I have a total of ₹300 in coins of denomination ₹1,₹2 and ₹5.The number of ₹2 coins is 3 times the number of ₹5 coins.The total number of coins is 160.How many coins of each denominations are with me?
Let the number of ₹5 coins be x
then the number of ₹2 = 3x
and the number of ₹1 = 160 - x - 3x
= 160 - 4x
Now for the value:
5x + 2(3x) + 1(160 - 4x) = 300
5x + 6x + 160 - 4x = 300
7x = 140
x = 20
You have 20 ₹5 coins
60 of the ₹2 coins and
80 of the ₹1 coins
check:
do the coins total 160 ? YES
value: 5(20) + 2(60) + 1(80) = 300
my answer is correct
To solve this problem, we can use a system of equations:
Let's assume:
Number of ₹1 coins = x
Number of ₹2 coins = y
Number of ₹5 coins = z
We are given the following information:
1. The number of ₹2 coins is 3 times the number of ₹5 coins:
y = 3z
2. The total number of coins is 160:
x + y + z = 160
3. The total value of the coins is ₹300:
1x + 2y + 5z = 300
Now, we will solve this system of equations to find the values of x, y, and z.
From equation 1, we have y = 3z.
Substituting this value in equation 3, we get: 1x + 2(3z) + 5z = 300
Simplifying: x + 2z + 5z = 300
x + 7z = 300
Now, we have two equations:
x + 7z = 300 (equation 4)
x + y + z = 160 (equation 2)
We can solve these two equations simultaneously to find the values of x and z.

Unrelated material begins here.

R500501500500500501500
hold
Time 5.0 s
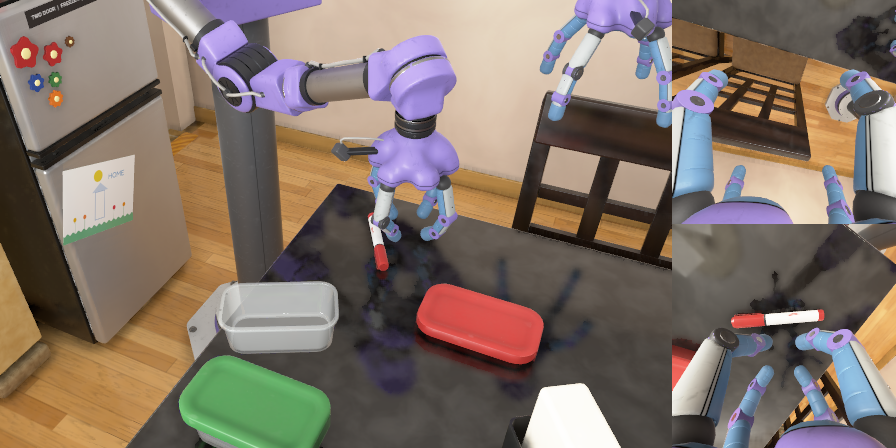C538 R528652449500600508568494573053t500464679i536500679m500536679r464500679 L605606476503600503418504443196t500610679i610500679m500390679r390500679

From equation 2, we have x = 160 - y.
Substituting this value in equation 4, we get: (160 - y) + 7z = 300
Simplifying: 160 - y + 7z = 300
- y + 7z = 140 (equation 5)
Now, we have two equations:
- y + 7z = 140 (equation 5)
x + 7z = 300 (equation 4)
Let's solve this system of equations to find the values of x and z.
Subtract equation 5 from equation 4 to eliminate x:
(x + 7z) - (- y + 7z) = 300 - 140
Simplifying: x + 7z + y - 7z = 160
Combining like terms: x + y = 160 (equation 6)

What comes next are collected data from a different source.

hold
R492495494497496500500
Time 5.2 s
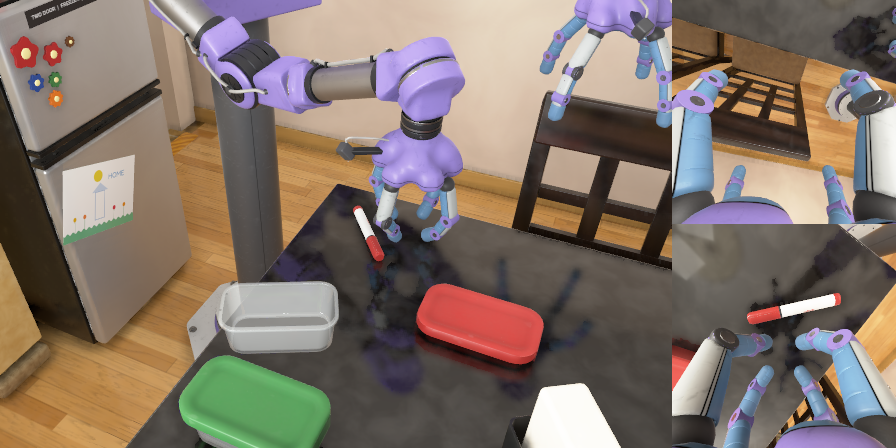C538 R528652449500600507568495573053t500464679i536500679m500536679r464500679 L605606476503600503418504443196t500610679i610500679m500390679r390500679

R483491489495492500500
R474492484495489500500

Now we have two equations:
x + y = 160 (equation 6)
- y + 7z = 140 (equation 5)
From equation 6, we have x = 160 - y.
Substituting this value in equation 5, we get: - y + 7z = 140
Now, we have two equations:
- y + 7z = 140 (equation 5)
160 - y = 7z (equation 7)
Rearranging equation 7, we get: y = 160 - 7z.
Now we have two equations:
- y + 7z = 140 (equation 5)
y = 160 - 7z (equation 7)
Substituting equation 7 into equation 5, we have: -(160 - 7z) + 7z = 140
Simplifying: -160 + 7z + 7z = 140
14z = 300
Dividing by 14 on both sides, we get: z = 300/14
Simplifying: z = 21.4285714
Since z represents the number of ₹5 coins, we cannot have a fraction of a coin. Therefore, z should be a whole number. But 21.4285714 is not a whole number.
Hence, this problem does not have a feasible solution.